Using known physics of radiation and how it’s absorbed, the team ran computer simulations on its effects. They modeled humans as a sphere of water 35 centimeters wide (a little over a foot) with a hollow region in the center 10 cm wide (to mimic the lungs and other open spaces inside us), which as far as physics goes is pretty close to what we are. They then virtually put this water ball inside a spherical aluminum shell to represent the spaceship. The shell has an inner cavity two meters wide, and then they varied the outer diameter to represent different spaceship hull thicknesses (like, 0 cm, 1 cm, 3 cm, etc).

What they found is that solar particles tend to always diminish more with a thicker shell, but galactic radiation is more complicated. It drops as the shell gets thicker until it reaches a certain thickness, then secondary particles start to become a problem and the dose of radiation absorbed by the “human” in their models gets worse.

The best thickness they found is between 7.5 and 11 cm. That balances the effectiveness against both kinds of particle radiation.

A huge solar flare erupted on the Sun in October 2003, seen here in X-rays. It was also accompanied by a powerful coronal mass ejection. Solar storms like these are a danger to our power grid and orbiting satellites. Credit: NASA/SOHO

However, it’s more complicated than that. The energies of particles in galactic and solar radiation are different, and have different properties. That means that the balance between them can change over the Sun’s magnetic cycle. The trip to Mars takes at least six months, and can take as much as nine, so the solar cycle can change over that time.

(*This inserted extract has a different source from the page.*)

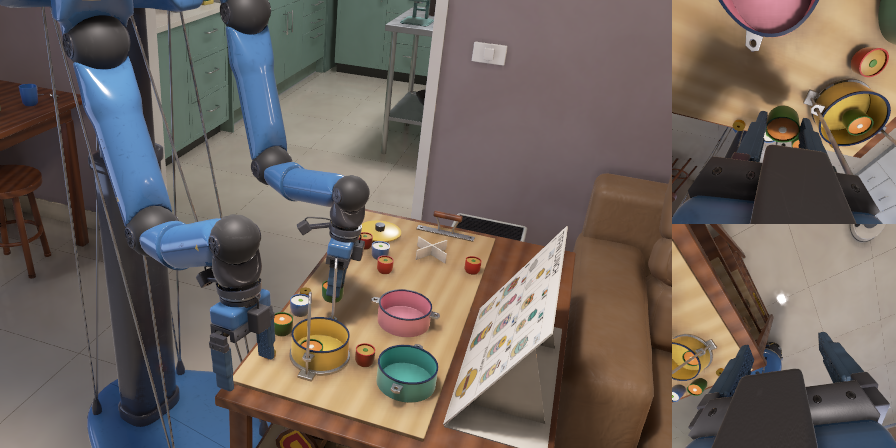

So when during the solar cycle is the best time to launch? The team looked into that with their models and found, perhaps surprisingly, it’s best to launch at solar maximum! This gives a high flux of solar radiation, but it tends to drop over time, and the mix of the two kinds of particles is shielded best for the duration of the trip.

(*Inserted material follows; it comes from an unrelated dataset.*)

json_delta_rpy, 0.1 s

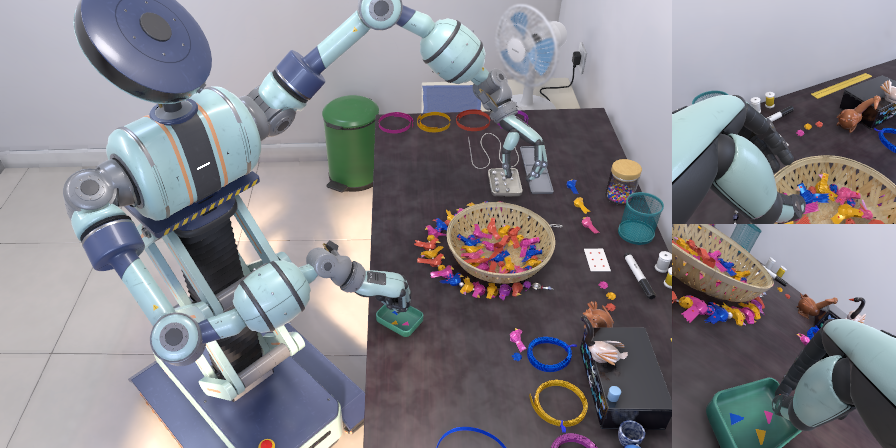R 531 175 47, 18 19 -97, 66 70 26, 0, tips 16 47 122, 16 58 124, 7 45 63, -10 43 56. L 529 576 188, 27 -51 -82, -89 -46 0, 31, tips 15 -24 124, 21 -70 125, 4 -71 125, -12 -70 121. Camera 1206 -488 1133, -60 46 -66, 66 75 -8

Looking at the amount of radiation absorbed by a human, they found that they will get a dose of 0.5 Sievert (the unit of radiation absorption) in a trip lasting on average 1.9 years — a lifetime dose of 1 Sievert is the NASA limit for astronauts, so a trip to Mars and back would have to last less than 3.8 years of flight time. That seems doable… though the surface of Mars itself suffers decently high radiation levels, so that has to be accounted for, as well as flares and CMEs that can dramatically increase the solar contribution.

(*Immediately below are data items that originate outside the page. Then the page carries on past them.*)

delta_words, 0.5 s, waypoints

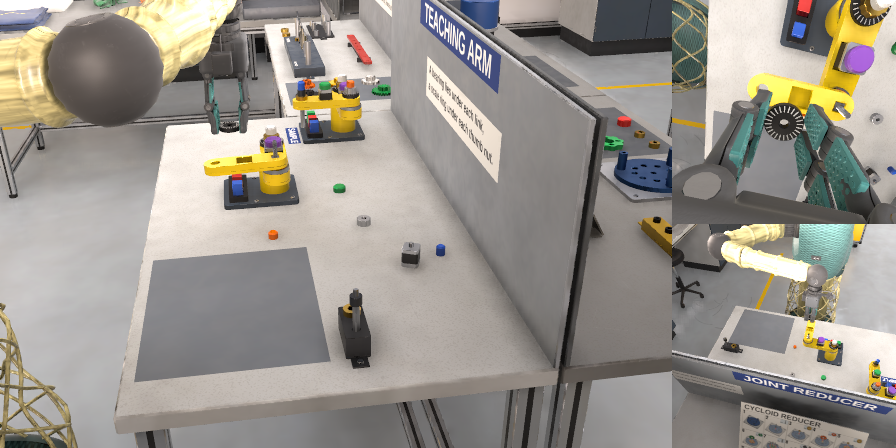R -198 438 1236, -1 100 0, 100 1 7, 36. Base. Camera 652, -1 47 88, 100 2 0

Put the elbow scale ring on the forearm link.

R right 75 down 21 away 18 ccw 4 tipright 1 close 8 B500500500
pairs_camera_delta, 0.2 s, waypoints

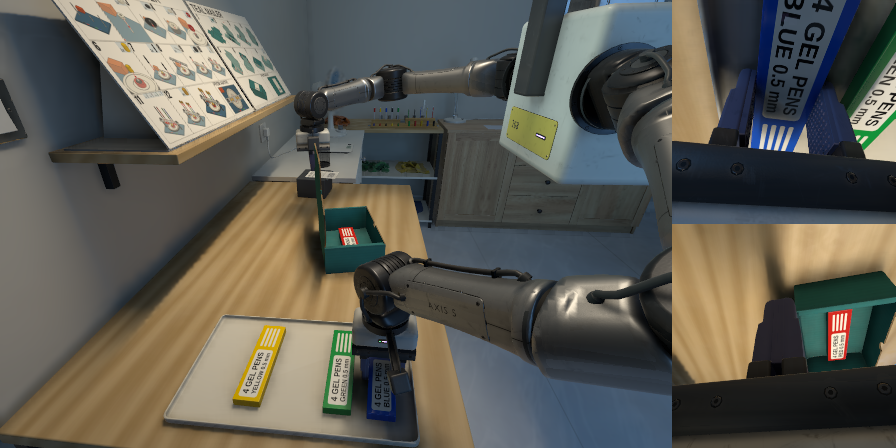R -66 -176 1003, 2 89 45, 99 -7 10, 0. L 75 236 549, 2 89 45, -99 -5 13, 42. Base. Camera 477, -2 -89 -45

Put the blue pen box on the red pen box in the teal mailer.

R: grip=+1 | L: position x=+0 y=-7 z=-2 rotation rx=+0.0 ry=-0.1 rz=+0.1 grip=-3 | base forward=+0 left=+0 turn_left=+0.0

Like I said, it’s complicated.

In practical terms, this means crewed flights to Mars need to carefully consider radiation — how to best protect the precious and delicate crew, both in launch times and ship construction. Starship, the SpaceX vehicle being designed for Mars flights, has a steel hull, which is worse than aluminum, but may be too thin to create much secondary radiation. If the cargo (food and such) is placed in a way to add to shielding, that could help. A lining of water inside the hull would be good too, and has to be carried along anyway. Aligning the ship such that the back end points toward the Sun might eliminate a lot of solar radiation issues as well. Elon Musk, SpaceX CEO, has mentioned radiation issues with Starship but tends to be a little cavalier in dismissing the issue. In the two years since that article was written I have not heard anything more on this, and it needs to be addressed.

Happily, trips to the Moon are much shorter, just days instead of months, and astronauts won’t be exposed nearly as long. If we eventually want long-term habitats on the Moon and Mars, living underground may be the best option. That could involve exploring lava tubes, long caverns emptied out by flowing lava eons ago. The European Space Agency is exploring that idea.

When I was a kid, feeding on a non-stop diet of old sci-fi movies, I thought the biggest hazard was getting hit by meteoroids, not subatomic particles. Nature can be somewhat less Hollywood friendly. Space is a dangerous place, and if we want to move outside our comfortable and radiation-protected Earthly home, were going to have to know what those dangers are and do our best to minimize them.